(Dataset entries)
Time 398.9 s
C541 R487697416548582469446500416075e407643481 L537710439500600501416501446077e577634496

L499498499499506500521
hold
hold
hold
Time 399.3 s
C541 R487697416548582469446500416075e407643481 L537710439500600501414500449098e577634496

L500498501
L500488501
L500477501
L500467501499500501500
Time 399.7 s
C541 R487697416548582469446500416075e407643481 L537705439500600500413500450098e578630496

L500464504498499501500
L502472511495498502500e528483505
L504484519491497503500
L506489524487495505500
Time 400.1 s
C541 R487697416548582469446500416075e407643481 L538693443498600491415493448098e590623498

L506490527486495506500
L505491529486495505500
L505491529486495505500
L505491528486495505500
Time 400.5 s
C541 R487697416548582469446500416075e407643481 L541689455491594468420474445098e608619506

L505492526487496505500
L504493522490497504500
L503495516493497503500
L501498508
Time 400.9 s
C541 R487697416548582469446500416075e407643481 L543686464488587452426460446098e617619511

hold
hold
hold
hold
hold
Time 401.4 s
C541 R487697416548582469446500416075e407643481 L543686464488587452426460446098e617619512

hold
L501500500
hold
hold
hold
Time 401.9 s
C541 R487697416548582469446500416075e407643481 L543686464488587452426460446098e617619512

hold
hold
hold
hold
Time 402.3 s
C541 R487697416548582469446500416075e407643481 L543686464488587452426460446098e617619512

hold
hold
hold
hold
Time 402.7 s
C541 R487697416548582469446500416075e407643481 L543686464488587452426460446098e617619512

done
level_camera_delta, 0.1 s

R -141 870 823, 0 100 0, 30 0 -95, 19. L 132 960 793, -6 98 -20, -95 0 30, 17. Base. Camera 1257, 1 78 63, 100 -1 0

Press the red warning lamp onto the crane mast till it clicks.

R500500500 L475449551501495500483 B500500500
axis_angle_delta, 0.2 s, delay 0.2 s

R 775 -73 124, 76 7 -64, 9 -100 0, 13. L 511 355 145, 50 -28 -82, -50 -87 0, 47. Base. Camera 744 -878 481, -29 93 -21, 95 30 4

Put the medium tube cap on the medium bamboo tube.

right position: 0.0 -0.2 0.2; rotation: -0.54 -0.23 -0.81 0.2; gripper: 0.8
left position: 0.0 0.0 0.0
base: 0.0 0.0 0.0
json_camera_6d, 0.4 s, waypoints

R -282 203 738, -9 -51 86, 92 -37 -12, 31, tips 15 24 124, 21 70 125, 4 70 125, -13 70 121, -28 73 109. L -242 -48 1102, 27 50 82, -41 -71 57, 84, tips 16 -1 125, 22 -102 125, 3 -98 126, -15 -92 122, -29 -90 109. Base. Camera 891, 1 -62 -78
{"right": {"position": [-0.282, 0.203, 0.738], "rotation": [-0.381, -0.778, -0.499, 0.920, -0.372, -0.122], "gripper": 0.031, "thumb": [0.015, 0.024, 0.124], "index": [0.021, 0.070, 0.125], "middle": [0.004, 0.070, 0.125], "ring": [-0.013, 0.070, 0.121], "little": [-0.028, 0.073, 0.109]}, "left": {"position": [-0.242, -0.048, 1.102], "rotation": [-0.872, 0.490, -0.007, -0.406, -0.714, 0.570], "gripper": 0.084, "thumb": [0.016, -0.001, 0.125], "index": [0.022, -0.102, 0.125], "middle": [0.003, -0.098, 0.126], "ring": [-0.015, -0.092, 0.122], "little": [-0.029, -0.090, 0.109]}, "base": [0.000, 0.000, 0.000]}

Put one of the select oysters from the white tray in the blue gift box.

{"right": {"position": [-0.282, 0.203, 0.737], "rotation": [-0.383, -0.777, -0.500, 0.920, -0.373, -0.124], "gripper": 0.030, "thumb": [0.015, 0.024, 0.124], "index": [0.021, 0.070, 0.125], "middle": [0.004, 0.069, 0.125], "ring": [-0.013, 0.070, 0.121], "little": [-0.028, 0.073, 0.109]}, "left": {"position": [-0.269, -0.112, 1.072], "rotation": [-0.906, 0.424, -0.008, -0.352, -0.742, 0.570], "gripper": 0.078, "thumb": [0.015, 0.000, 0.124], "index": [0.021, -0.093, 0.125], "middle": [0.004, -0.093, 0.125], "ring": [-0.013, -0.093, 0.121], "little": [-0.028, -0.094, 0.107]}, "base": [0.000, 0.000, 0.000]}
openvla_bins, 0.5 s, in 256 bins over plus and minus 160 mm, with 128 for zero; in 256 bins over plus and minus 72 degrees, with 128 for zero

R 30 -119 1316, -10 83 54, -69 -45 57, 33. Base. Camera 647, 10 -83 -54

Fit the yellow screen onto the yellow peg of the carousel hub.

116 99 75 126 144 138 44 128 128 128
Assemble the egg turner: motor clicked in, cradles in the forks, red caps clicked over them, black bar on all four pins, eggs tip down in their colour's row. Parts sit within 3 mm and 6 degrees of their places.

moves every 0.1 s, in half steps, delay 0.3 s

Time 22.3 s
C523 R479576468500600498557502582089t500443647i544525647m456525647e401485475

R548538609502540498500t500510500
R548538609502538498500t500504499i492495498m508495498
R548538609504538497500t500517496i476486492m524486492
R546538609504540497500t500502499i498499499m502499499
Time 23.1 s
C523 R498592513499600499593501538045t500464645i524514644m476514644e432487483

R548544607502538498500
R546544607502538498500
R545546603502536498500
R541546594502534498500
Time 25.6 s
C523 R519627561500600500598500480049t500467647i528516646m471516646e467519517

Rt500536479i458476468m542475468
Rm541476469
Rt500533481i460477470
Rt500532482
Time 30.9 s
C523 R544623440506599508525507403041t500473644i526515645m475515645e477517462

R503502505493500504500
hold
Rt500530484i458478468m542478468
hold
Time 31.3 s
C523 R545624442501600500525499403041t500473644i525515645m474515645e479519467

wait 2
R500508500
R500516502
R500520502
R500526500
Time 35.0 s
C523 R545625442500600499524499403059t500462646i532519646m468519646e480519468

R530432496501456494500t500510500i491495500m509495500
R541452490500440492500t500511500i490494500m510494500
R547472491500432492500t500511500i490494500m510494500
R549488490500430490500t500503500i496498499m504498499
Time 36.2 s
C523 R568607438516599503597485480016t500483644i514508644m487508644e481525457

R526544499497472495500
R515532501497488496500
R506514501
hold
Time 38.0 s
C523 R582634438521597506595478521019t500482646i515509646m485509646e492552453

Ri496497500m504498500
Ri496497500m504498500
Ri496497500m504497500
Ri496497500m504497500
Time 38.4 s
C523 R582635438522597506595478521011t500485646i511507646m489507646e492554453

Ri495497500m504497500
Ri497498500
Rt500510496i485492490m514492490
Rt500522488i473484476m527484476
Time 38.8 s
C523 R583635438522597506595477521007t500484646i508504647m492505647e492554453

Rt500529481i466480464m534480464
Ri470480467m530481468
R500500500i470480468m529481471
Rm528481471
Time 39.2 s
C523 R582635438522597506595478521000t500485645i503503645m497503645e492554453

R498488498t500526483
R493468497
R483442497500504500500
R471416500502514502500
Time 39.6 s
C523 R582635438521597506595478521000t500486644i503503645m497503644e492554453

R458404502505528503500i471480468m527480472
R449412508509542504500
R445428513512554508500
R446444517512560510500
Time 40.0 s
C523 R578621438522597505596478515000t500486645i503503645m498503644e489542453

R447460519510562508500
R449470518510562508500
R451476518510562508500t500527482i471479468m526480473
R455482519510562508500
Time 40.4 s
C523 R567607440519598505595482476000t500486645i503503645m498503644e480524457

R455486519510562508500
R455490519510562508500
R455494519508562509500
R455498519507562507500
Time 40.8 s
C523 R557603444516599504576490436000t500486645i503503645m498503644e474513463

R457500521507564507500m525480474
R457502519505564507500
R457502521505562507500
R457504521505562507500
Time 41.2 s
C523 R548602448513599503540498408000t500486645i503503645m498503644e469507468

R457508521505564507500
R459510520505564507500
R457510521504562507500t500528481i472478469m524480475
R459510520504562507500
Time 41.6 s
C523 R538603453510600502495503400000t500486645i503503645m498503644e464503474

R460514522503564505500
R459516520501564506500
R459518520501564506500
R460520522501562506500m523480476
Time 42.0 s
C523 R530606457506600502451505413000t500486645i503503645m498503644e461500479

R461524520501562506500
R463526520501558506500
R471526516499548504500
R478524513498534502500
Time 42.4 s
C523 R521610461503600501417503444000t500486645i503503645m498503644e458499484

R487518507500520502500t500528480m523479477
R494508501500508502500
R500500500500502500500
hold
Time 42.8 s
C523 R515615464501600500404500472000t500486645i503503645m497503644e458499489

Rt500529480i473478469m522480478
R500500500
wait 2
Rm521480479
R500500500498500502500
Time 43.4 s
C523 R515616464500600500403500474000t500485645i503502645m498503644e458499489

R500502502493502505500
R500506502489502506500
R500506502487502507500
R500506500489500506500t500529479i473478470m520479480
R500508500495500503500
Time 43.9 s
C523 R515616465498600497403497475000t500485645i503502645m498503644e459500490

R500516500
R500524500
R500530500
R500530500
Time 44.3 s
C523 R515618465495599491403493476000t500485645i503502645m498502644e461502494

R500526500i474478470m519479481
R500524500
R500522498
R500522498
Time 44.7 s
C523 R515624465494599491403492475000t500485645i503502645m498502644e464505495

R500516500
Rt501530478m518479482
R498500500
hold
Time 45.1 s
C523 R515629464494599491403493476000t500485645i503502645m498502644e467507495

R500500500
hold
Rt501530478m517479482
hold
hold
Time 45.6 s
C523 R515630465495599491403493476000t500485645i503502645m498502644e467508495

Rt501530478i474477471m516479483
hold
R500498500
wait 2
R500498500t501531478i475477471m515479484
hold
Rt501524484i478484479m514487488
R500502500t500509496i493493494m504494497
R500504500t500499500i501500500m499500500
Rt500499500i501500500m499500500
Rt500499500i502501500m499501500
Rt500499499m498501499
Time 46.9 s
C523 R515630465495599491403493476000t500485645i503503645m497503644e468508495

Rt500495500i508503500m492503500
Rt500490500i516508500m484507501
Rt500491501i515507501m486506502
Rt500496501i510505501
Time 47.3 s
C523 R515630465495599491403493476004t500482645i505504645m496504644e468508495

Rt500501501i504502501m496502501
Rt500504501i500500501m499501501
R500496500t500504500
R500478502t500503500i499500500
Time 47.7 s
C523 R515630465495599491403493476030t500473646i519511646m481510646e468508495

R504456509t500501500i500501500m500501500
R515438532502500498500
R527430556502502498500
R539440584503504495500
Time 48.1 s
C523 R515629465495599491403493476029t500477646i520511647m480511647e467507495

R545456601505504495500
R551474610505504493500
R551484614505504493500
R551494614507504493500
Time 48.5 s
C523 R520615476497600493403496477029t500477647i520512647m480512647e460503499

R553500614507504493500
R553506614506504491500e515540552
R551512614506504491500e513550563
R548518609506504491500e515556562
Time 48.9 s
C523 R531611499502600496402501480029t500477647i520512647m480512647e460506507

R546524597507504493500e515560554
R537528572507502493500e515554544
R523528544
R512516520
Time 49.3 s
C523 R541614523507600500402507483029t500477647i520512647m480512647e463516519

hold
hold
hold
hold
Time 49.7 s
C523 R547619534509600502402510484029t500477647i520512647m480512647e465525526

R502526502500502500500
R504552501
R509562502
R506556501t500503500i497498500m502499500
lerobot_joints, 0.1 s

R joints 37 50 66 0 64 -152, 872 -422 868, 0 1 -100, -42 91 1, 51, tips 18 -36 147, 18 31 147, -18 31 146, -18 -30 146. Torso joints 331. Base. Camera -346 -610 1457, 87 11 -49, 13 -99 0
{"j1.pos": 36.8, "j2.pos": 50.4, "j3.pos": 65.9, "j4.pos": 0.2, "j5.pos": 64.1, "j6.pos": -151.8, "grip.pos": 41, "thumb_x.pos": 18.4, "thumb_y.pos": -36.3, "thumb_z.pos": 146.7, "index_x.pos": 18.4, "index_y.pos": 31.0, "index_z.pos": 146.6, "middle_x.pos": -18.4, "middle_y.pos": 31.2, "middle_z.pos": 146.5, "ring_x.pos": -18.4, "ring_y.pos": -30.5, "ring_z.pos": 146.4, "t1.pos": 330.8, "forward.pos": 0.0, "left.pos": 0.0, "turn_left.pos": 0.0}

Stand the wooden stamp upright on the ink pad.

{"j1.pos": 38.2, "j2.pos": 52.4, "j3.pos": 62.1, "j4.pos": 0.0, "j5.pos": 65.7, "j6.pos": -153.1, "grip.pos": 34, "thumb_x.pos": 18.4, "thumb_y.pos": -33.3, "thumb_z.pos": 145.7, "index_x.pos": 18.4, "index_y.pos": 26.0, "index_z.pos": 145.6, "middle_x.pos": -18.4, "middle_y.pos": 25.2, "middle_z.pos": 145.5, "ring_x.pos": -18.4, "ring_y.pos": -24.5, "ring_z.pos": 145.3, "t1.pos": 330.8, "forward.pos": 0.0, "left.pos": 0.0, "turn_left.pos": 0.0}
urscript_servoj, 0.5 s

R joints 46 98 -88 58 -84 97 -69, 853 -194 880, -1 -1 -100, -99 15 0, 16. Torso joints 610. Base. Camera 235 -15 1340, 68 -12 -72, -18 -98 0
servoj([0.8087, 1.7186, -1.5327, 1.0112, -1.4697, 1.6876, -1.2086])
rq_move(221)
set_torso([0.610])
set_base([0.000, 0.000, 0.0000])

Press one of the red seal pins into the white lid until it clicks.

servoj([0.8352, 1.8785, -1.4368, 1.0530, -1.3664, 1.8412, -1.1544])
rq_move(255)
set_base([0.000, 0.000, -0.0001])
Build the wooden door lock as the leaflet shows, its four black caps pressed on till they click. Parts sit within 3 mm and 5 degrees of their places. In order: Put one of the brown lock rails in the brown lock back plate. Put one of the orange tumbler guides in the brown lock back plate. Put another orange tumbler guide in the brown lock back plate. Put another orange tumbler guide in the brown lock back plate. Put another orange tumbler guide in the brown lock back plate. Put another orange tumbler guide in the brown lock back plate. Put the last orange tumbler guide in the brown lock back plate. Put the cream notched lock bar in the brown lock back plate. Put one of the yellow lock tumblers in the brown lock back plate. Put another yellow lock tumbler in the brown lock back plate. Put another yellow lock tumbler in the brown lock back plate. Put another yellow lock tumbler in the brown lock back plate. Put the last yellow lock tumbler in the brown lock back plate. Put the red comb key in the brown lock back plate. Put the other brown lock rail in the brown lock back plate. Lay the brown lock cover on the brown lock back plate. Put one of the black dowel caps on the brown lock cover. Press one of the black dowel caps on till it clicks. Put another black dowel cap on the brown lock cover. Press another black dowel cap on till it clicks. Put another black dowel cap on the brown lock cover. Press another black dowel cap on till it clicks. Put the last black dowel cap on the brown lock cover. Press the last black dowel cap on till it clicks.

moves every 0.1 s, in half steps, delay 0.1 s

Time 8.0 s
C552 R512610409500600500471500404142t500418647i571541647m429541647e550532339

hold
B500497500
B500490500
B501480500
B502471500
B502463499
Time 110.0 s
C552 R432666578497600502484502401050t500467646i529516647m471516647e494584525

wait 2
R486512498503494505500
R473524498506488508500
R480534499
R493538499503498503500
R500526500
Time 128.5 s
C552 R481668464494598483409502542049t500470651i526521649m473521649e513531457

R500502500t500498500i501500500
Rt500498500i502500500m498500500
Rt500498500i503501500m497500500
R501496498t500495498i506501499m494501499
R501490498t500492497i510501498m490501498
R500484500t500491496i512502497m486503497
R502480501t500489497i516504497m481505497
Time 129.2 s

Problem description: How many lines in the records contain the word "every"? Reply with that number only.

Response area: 2